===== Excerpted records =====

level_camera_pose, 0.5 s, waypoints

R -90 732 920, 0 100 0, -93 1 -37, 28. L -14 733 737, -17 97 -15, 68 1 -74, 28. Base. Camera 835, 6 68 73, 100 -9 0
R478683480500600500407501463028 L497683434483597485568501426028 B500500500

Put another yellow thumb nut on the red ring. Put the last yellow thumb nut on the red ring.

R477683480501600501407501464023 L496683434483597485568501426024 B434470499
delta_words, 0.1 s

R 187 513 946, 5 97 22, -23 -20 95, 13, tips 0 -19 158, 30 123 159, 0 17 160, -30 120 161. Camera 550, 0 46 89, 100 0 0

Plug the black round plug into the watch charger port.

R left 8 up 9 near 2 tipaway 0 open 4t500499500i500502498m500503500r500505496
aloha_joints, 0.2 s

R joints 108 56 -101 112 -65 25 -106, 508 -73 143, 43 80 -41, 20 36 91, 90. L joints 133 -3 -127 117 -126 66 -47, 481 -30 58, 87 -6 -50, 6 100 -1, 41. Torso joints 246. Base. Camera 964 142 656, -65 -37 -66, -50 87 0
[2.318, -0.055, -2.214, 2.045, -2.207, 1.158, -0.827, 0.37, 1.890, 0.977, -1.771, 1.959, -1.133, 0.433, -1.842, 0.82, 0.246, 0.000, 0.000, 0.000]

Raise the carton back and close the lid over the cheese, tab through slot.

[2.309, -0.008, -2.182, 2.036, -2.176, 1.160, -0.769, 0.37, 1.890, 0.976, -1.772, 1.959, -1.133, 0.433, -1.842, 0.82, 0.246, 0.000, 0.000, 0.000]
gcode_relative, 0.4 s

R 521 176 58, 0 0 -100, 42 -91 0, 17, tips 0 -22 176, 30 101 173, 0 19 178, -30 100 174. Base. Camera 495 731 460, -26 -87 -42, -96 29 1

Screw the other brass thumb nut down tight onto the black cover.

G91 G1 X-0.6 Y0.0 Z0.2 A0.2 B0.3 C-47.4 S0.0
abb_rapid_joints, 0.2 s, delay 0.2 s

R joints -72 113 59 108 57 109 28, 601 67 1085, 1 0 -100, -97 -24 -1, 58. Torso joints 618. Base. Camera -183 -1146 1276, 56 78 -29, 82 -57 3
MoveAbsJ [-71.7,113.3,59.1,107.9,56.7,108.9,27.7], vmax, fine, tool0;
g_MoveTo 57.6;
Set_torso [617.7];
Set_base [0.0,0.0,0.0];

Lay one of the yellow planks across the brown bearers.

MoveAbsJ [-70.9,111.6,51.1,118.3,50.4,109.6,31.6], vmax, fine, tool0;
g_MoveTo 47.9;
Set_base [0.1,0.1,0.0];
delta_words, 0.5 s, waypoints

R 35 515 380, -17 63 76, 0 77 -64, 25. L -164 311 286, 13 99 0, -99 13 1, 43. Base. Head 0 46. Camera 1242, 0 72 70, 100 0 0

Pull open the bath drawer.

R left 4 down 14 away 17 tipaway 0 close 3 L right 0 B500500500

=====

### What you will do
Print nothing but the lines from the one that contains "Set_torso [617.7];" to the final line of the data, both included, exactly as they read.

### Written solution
Set_torso [617.7];
Set_base [0.0,0.0,0.0];

Lay one of the yellow planks across the brown bearers.

MoveAbsJ [-70.9,111.6,51.1,118.3,50.4,109.6,31.6], vmax, fine, tool0;
g_MoveTo 47.9;
Set_base [0.1,0.1,0.0];
delta_words, 0.5 s, waypoints

R 35 515 380, -17 63 76, 0 77 -64, 25. L -164 311 286, 13 99 0, -99 13 1, 43. Base. Head 0 46. Camera 1242, 0 72 70, 100 0 0

Pull open the bath drawer.

R left 4 down 14 away 17 tipaway 0 close 3 L right 0 B500500500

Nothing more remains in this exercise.